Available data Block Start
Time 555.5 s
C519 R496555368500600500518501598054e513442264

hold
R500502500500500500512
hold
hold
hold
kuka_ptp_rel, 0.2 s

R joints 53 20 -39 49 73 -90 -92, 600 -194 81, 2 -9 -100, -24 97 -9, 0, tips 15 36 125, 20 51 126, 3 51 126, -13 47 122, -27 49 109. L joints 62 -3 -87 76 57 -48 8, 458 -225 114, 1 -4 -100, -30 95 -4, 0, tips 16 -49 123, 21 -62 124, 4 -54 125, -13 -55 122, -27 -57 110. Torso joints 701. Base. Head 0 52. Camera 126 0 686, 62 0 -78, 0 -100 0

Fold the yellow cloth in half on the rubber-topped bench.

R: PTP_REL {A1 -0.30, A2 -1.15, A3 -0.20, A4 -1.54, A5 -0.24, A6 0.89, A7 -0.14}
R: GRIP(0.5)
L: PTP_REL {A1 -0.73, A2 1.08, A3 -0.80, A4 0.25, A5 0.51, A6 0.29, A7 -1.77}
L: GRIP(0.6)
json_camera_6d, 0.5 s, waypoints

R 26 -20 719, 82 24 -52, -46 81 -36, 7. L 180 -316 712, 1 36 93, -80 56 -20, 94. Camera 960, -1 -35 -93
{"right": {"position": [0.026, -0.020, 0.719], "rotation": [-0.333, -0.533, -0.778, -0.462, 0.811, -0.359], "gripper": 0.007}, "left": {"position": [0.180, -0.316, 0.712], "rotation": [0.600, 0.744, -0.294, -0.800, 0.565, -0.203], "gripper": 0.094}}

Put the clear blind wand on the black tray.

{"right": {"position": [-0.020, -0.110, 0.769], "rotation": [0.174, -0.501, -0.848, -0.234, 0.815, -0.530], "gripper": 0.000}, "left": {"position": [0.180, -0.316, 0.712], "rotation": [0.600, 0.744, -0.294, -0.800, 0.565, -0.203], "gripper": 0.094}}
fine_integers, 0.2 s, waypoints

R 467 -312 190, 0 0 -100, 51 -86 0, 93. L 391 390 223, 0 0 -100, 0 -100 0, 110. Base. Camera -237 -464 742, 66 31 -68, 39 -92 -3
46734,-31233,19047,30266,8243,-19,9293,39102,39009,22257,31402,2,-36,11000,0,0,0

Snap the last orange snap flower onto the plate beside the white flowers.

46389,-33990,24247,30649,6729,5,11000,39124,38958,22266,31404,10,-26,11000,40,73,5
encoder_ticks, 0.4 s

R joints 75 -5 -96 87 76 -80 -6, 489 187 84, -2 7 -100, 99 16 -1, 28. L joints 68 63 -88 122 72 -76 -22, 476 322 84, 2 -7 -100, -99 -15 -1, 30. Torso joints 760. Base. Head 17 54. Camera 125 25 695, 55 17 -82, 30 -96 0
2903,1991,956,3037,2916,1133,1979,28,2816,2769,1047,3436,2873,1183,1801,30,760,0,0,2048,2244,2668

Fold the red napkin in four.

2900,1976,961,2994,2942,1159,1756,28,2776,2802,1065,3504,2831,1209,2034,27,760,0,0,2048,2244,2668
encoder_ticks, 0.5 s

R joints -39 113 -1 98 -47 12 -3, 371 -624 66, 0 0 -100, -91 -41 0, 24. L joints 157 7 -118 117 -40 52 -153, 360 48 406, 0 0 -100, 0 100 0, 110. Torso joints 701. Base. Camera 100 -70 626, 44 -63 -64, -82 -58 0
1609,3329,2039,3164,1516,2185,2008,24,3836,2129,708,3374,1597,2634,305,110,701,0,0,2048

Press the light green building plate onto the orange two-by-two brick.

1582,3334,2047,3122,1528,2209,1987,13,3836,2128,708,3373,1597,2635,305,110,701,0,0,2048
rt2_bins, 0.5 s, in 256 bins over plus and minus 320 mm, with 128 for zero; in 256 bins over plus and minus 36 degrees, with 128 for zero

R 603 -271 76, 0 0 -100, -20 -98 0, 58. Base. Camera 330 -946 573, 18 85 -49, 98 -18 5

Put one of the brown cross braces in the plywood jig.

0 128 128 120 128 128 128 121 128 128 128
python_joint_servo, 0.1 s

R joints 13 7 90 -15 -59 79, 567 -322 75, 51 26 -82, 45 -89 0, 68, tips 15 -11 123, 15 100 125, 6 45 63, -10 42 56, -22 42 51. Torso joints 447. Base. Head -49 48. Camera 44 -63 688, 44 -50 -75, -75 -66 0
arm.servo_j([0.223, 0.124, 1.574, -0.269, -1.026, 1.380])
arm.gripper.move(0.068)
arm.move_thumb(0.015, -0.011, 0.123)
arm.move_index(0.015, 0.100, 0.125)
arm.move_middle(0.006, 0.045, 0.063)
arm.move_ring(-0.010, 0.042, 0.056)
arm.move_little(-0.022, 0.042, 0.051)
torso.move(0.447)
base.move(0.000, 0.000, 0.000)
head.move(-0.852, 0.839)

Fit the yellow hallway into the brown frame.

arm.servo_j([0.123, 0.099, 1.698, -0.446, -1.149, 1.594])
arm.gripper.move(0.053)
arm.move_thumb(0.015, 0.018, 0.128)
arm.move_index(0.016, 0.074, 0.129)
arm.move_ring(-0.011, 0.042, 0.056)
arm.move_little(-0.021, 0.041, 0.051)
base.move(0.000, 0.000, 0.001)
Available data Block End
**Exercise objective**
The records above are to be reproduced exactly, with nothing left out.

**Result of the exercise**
Time 555.5 s
C519 R496555368500600500518501598054e513442264

hold
R500502500500500500512
hold
hold
hold
kuka_ptp_rel, 0.2 s

R joints 53 20 -39 49 73 -90 -92, 600 -194 81, 2 -9 -100, -24 97 -9, 0, tips 15 36 125, 20 51 126, 3 51 126, -13 47 122, -27 49 109. L joints 62 -3 -87 76 57 -48 8, 458 -225 114, 1 -4 -100, -30 95 -4, 0, tips 16 -49 123, 21 -62 124, 4 -54 125, -13 -55 122, -27 -57 110. Torso joints 701. Base. Head 0 52. Camera 126 0 686, 62 0 -78, 0 -100 0

Fold the yellow cloth in half on the rubber-topped bench.

R: PTP_REL {A1 -0.30, A2 -1.15, A3 -0.20, A4 -1.54, A5 -0.24, A6 0.89, A7 -0.14}
R: GRIP(0.5)
L: PTP_REL {A1 -0.73, A2 1.08, A3 -0.80, A4 0.25, A5 0.51, A6 0.29, A7 -1.77}
L: GRIP(0.6)
json_camera_6d, 0.5 s, waypoints

R 26 -20 719, 82 24 -52, -46 81 -36, 7. L 180 -316 712, 1 36 93, -80 56 -20, 94. Camera 960, -1 -35 -93
{"right": {"position": [0.026, -0.020, 0.719], "rotation": [-0.333, -0.533, -0.778, -0.462, 0.811, -0.359], "gripper": 0.007}, "left": {"position": [0.180, -0.316, 0.712], "rotation": [0.600, 0.744, -0.294, -0.800, 0.565, -0.203], "gripper": 0.094}}

Put the clear blind wand on the black tray.

{"right": {"position": [-0.020, -0.110, 0.769], "rotation": [0.174, -0.501, -0.848, -0.234, 0.815, -0.530], "gripper": 0.000}, "left": {"position": [0.180, -0.316, 0.712], "rotation": [0.600, 0.744, -0.294, -0.800, 0.565, -0.203], "gripper": 0.094}}
fine_integers, 0.2 s, waypoints

R 467 -312 190, 0 0 -100, 51 -86 0, 93. L 391 390 223, 0 0 -100, 0 -100 0, 110. Base. Camera -237 -464 742, 66 31 -68, 39 -92 -3
46734,-31233,19047,30266,8243,-19,9293,39102,39009,22257,31402,2,-36,11000,0,0,0

Snap the last orange snap flower onto the plate beside the white flowers.

46389,-33990,24247,30649,6729,5,11000,39124,38958,22266,31404,10,-26,11000,40,73,5
encoder_ticks, 0.4 s

R joints 75 -5 -96 87 76 -80 -6, 489 187 84, -2 7 -100, 99 16 -1, 28. L joints 68 63 -88 122 72 -76 -22, 476 322 84, 2 -7 -100, -99 -15 -1, 30. Torso joints 760. Base. Head 17 54. Camera 125 25 695, 55 17 -82, 30 -96 0
2903,1991,956,3037,2916,1133,1979,28,2816,2769,1047,3436,2873,1183,1801,30,760,0,0,2048,2244,2668

Fold the red napkin in four.

2900,1976,961,2994,2942,1159,1756,28,2776,2802,1065,3504,2831,1209,2034,27,760,0,0,2048,2244,2668
encoder_ticks, 0.5 s

R joints -39 113 -1 98 -47 12 -3, 371 -624 66, 0 0 -100, -91 -41 0, 24. L joints 157 7 -118 117 -40 52 -153, 360 48 406, 0 0 -100, 0 100 0, 110. Torso joints 701. Base. Camera 100 -70 626, 44 -63 -64, -82 -58 0
1609,3329,2039,3164,1516,2185,2008,24,3836,2129,708,3374,1597,2634,305,110,701,0,0,2048

Press the light green building plate onto the orange two-by-two brick.

1582,3334,2047,3122,1528,2209,1987,13,3836,2128,708,3373,1597,2635,305,110,701,0,0,2048
rt2_bins, 0.5 s, in 256 bins over plus and minus 320 mm, with 128 for zero; in 256 bins over plus and minus 36 degrees, with 128 for zero

R 603 -271 76, 0 0 -100, -20 -98 0, 58. Base. Camera 330 -946 573, 18 85 -49, 98 -18 5

Put one of the brown cross braces in the plywood jig.

0 128 128 120 128 128 128 121 128 128 128
python_joint_servo, 0.1 s

R joints 13 7 90 -15 -59 79, 567 -322 75, 51 26 -82, 45 -89 0, 68, tips 15 -11 123, 15 100 125, 6 45 63, -10 42 56, -22 42 51. Torso joints 447. Base. Head -49 48. Camera 44 -63 688, 44 -50 -75, -75 -66 0
arm.servo_j([0.223, 0.124, 1.574, -0.269, -1.026, 1.380])
arm.gripper.move(0.068)
arm.move_thumb(0.015, -0.011, 0.123)
arm.move_index(0.015, 0.100, 0.125)
arm.move_middle(0.006, 0.045, 0.063)
arm.move_ring(-0.010, 0.042, 0.056)
arm.move_little(-0.022, 0.042, 0.051)
torso.move(0.447)
base.move(0.000, 0.000, 0.000)
head.move(-0.852, 0.839)

Fit the yellow hallway into the brown frame.

arm.servo_j([0.123, 0.099, 1.698, -0.446, -1.149, 1.594])
arm.gripper.move(0.053)
arm.move_thumb(0.015, 0.018, 0.128)
arm.move_index(0.016, 0.074, 0.129)
arm.move_ring(-0.011, 0.042, 0.056)
arm.move_little(-0.021, 0.041, 0.051)
base.move(0.000, 0.000, 0.001)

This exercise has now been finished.